Dos cuestiones

Sobre el concepto “gentil” y sobre cultura y religión

Ruso anónimo:
La dormición de la Virgen (detalle) ~ s. XIV
(Museo Nacional de Estocolmo)


Como el símbolo de la llamada dormición de María en teología cristiana, Europa duerme y hay que despertarla. A continuación reproduzco otro artículo de Manu Rodríguez sobre el tema:


Los términos “gentil” y “gentilidad” no tenían, en su origen, nada que ver con “cortés”, “cortesía”, o términos afines. Eran las palabras que judíos y cristianos usaban para designar a aquellos que no eran judíos o cristianos, y se usaban de forma peyorativa para designar a todo otro—la “gente”, o las “gentes”. Estos términos son traducción del término hebreo goy (goyim, plural), de igual significación. El término griego para el caso es etne (acuérdate de la música “étnica”). Recuerda también que se suele hablar de religiones étnicas (a las cuales también podríamos denominar religiones gentiles), esto es, de religiones/culturas no universales, culturas ancestrales ligadas a un pueblo y que entran en pugna con el universalismo y el totalitarismo del cristianismo, o el islamismo (porque corren el peligro de desaparecer). Estos términos (“etne”, “gentil”…) se usaban como equivalentes del concepto “pagano” (que se refiere a las primitivas tradiciones campesinas—de pago, que significa “campo” en latín), o del posterior “infiel” usado por los musulmanes, y eran susceptibles de ser usados también como armas conceptuales; como conceptos generales, tenían (y tienen) la “virtud” de hacer desaparecer a los diversos pueblos y culturas, de borrar las diferencias esenciales; la humanidad se dividió en cristianos y paganos, o en musulmanes e infieles.

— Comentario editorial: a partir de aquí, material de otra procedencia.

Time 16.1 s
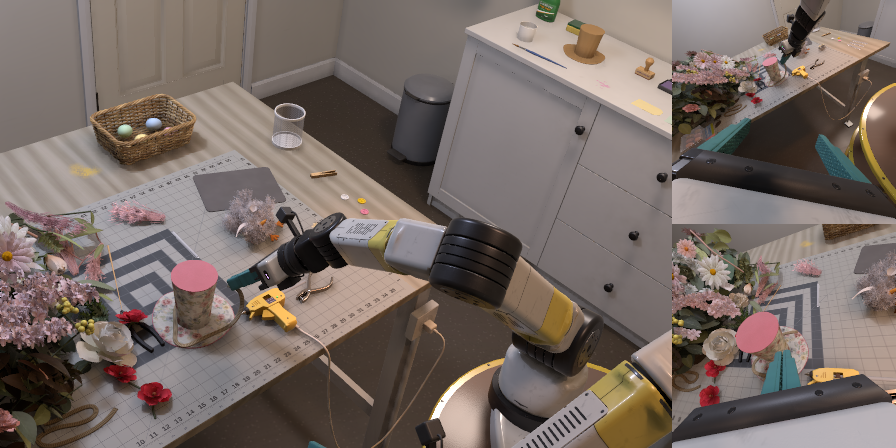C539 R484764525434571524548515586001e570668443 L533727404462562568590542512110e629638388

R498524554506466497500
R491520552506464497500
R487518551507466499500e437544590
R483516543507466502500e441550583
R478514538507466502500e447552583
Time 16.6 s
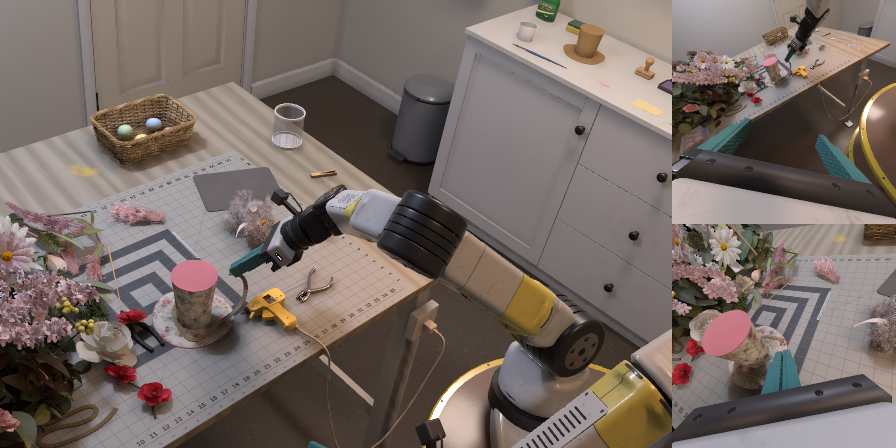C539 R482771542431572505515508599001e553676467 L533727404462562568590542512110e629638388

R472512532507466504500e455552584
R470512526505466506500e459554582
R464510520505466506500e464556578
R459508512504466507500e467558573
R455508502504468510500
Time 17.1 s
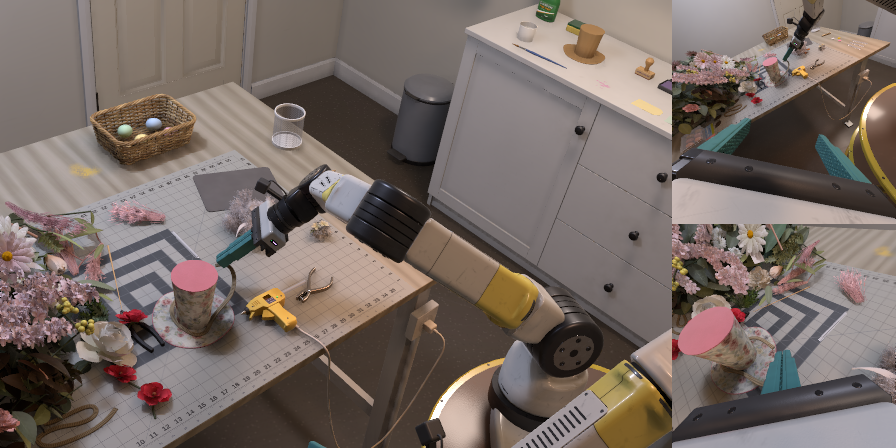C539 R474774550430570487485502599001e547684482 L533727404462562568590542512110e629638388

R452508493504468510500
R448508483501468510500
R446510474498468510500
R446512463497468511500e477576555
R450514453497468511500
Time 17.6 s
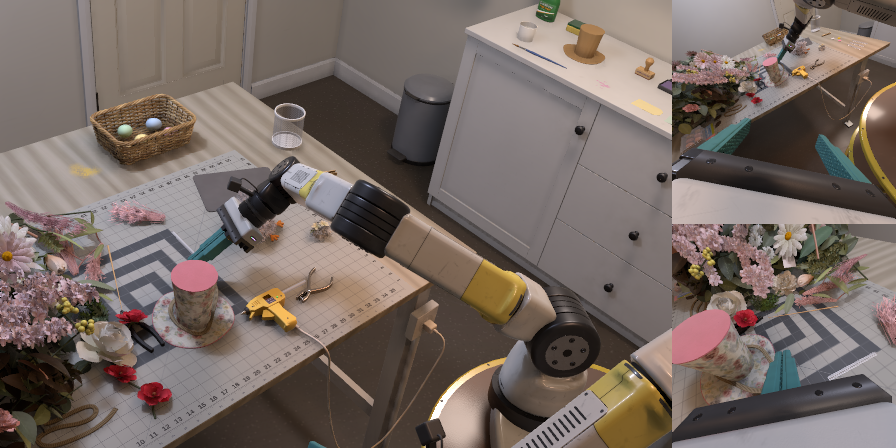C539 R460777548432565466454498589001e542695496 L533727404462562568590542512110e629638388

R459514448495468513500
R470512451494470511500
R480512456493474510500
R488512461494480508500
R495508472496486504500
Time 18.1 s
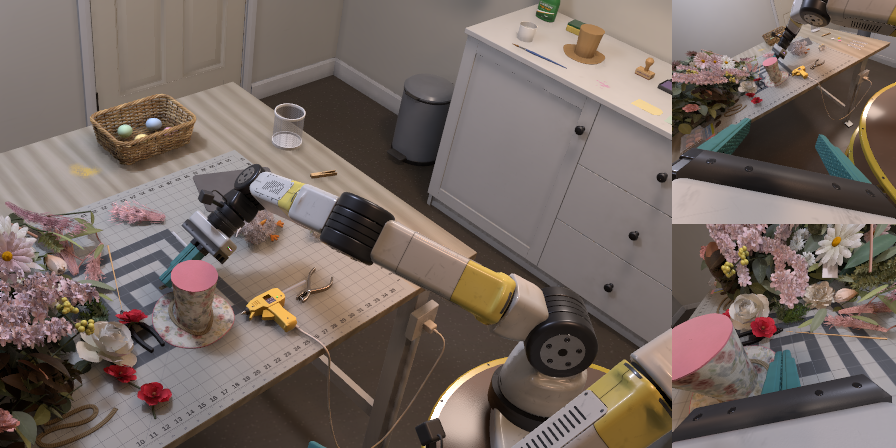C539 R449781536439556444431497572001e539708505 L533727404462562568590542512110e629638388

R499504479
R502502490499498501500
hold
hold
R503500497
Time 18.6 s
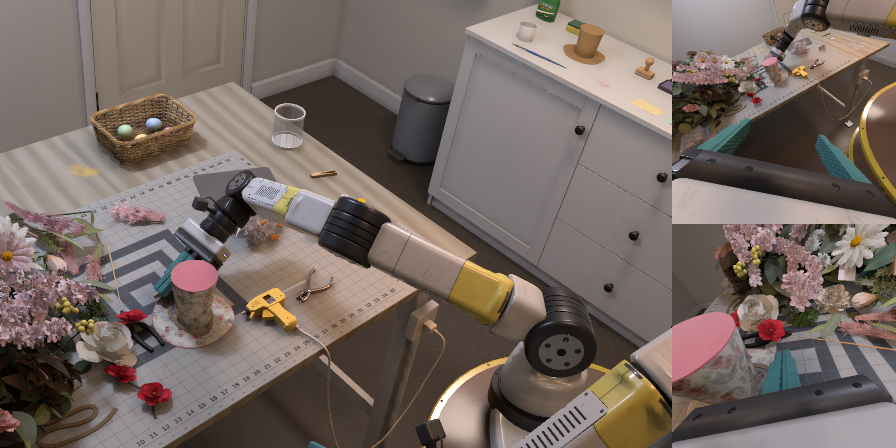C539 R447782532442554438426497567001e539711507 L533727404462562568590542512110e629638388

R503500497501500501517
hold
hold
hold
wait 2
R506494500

Yo reivindico esta primitiva acepción del término “gentil” para designar, como digo en el blog Europa Gentil, a la Europa no cristiana, no judía, o no musulmana; a la Europa autóctona y ancestral; a la nuestra, a la propia. Es como decir: “Sí, nosotros somos los otros, los gentiles, y nos sentimos orgullosos de ello; nos sentimos orgullosos de no ser vosotros”. Es el orgullo y el honor de no haber roto el nexo milenario que te une a tu pueblo, a tu genio, a tu ser.

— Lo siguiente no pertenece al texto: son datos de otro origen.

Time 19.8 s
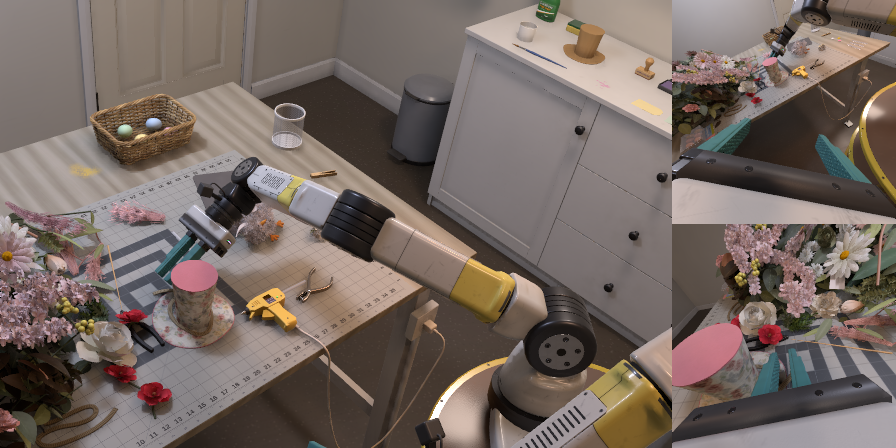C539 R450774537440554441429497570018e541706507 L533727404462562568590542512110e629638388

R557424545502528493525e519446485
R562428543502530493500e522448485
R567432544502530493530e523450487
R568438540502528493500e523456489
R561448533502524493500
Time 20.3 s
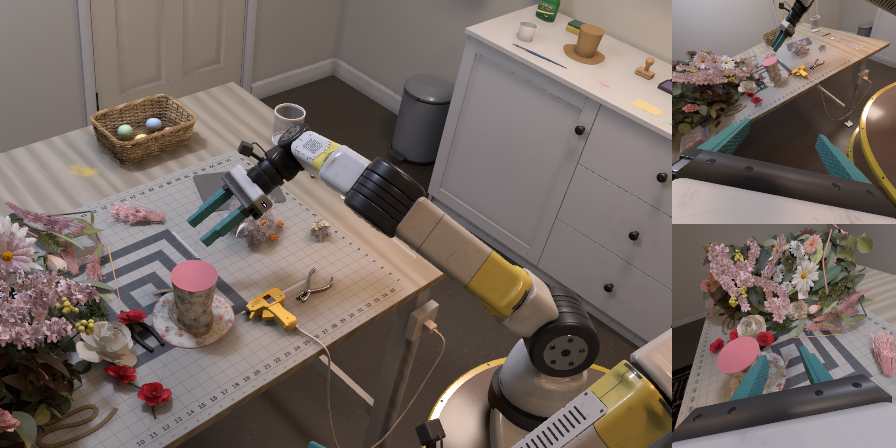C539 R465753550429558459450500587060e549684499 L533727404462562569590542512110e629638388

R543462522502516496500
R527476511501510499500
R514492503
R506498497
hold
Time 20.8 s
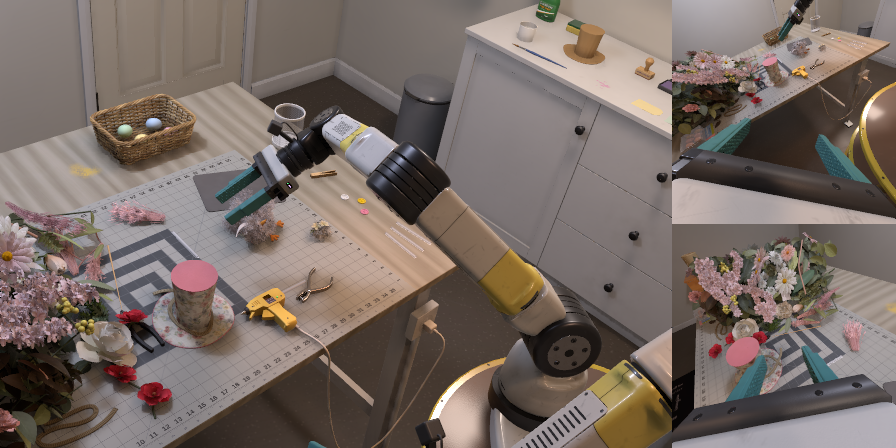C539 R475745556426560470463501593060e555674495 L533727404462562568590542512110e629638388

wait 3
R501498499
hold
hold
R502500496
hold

El uso actual del concepto “gentil” (como sinónimo de “cortés”, “galante”, o “delicado”) comenzó en la Edad Media (siglos XII y XIII), y fueron los poetas del así auto-denominado amor gentil (Guitone, Guinizelli, Cavalcanti, Dante…), herederos de los poetas del amor cortés (los trovadores), los que lo retomaron y volvieron a ponerlo en circulación ya con esta significación añadida. De esta manera se distinguían de los cristianos. Era una forma divertida y sutil de oponerse a éstos (a su ideología y a su poder), así como de burlar la censura. Confesarse gentil era confesarse cortés, y era confesarse no-cristiano… Hay que tener en cuenta la ambigüedad y, al mismo tiempo, la equivalencia lógica y semántica que introdujeron los poetas e intelectuales de aquel período en estos conceptos: “gentil” valía como “cortés”, y como “no judío”, “no-cristiano”, o “no-musulmán”. Un concepto llevaba a otro. “Sólo en corazón gentil cabe Amor…”, dijo Guinizelli. ¿Cómo hay que leer, escuchar, o entender esto?

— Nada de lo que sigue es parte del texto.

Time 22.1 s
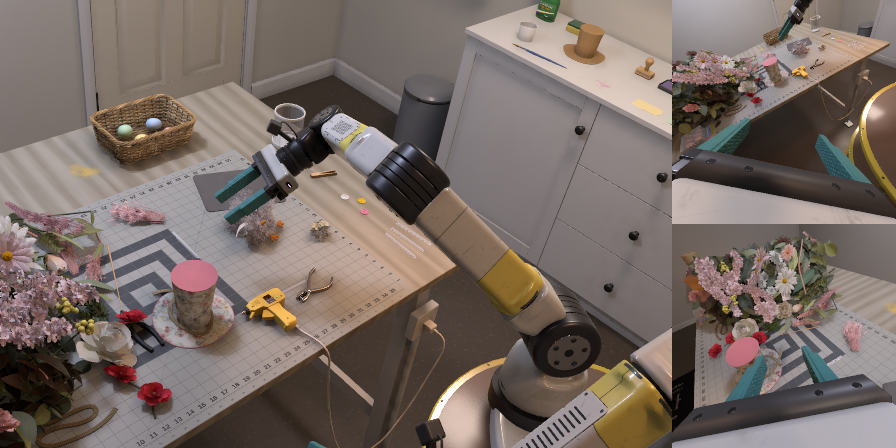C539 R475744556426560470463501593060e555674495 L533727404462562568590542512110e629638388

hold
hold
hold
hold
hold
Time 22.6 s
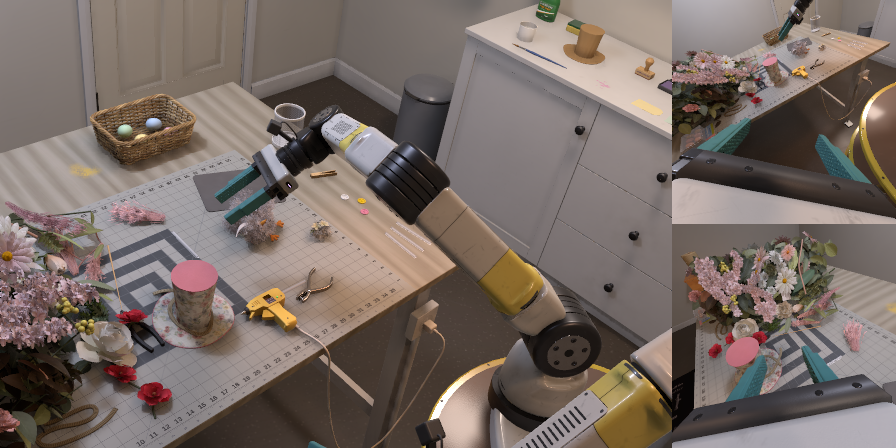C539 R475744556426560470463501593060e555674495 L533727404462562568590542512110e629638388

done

También a finales del siglo XIII apareció un libro titulado De los tres impostores, refiriéndose, no hay qué decir, a Moisés, Jesús, y Mahoma. Todo esto (innovación semántica y aparición del libro) sucedió al mismo tiempo y en el mismo lugar: a lo largo de la segunda mitad del siglo XIII, y en Sicilia, en la corte de Federico II, al cual se le atribuye la autoría del libro citado. (Tal texto puede ser traducción o paráfrasis del libro aparecido en Bagdad hacia 1280 Examen de las tres fes, escrito en árabe por un médico y filósofo judío llamado Ibn Kammuna.)

Hay que decir que todo comienza cuando los poetas del amor cortés, que radicaban básicamente en la Provenza y en el Languedoc, buscaron refugio en la corte de Federico II huyendo de las persecuciones y las matanzas que Simón de Monfort, bajo la dirección y la orden del Papado, estaba realizando por aquellas tierras con el pretexto de acabar con los herejes cataros y albigenses. Hubo más de treinta mil víctimas.

Los poetas trovadorescos y los del dolce stil novo, los poetas del Amor cortés y del Amor gentil, son los poetas del dios Amor, del dios otro, del dios gentil. Aquella época fue para Europa un proto-Renacimiento, o un conato de ello; un destello de luz, un amago de aurora.

Todo este excurso viene a cuento por tu conexión de “gentil” con “idílico”. Te has movido en el campo de resonancias conceptuales del uso moderno del término “gentil”. Hay que tener en cuenta también el antiguo; o pensar en todos los usos posibles de un término, para hablar de manera filosófica.

Aclarado esto, te responderé. Ni idealizo, como dices en otro lugar, ni consideró idílico el pasado de mi pueblo, pues no se trata de eso. No se trata de que el pasado de mi pueblo fuera idílico o no (además, ¿desde qué punto de vista “idílico”; para quién?); se trata sencillamente de que es el pasado de mi pueblo, de mi gente, de mi sangre, de mi ser. Y no veo por qué he de abandonar o ignorar o desconsiderar el pasado propio, o, como sucede en las “conversiones”, abandonar el propio y adoptar el ajeno, lo que sería, en ambos casos, auto-alienación. Bien al contrario, he de tener mi pasado en lo más alto, y he de anteponerlo a otros. Es lo que un pueblo no debe perder, so pena de desaparecer él mismo. Es lo que un pueblo no debe perder en absoluto.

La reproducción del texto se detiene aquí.